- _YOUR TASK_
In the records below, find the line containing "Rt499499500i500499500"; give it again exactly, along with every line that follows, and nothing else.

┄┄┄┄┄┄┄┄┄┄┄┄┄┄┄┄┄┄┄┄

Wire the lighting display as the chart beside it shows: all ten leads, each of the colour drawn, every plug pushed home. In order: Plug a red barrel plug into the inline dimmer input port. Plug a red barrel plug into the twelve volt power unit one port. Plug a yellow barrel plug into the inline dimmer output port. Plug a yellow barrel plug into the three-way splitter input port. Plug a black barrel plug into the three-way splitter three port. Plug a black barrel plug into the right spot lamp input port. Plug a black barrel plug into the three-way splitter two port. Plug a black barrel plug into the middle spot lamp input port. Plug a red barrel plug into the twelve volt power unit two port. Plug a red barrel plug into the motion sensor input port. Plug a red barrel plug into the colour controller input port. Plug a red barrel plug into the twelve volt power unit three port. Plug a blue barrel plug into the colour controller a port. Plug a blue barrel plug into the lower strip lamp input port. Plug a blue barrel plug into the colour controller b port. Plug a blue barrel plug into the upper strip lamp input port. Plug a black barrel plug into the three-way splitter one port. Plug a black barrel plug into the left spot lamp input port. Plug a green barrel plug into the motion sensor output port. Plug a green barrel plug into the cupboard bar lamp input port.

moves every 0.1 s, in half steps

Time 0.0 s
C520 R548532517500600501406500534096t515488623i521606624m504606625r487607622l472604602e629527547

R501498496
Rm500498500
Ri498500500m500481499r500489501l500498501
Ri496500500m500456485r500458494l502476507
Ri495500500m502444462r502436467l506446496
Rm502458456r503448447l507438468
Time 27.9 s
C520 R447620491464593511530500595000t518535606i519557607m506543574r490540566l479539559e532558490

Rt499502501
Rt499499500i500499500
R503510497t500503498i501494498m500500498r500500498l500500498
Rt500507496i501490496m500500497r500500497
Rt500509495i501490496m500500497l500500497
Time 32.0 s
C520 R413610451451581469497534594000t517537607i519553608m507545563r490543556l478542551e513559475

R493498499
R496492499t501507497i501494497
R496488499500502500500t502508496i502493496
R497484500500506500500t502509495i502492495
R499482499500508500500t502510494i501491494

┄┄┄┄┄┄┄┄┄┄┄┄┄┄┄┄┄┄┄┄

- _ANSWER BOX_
Rt499499500i500499500
R503510497t500503498i501494498m500500498r500500498l500500498
Rt500507496i501490496m500500497r500500497
Rt500509495i501490496m500500497l500500497
Time 32.0 s
C520 R413610451451581469497534594000t517537607i519553608m507545563r490543556l478542551e513559475

R493498499
R496492499t501507497i501494497
R496488499500502500500t502508496i502493496
R497484500500506500500t502509495i502492495
R499482499500508500500t502510494i501491494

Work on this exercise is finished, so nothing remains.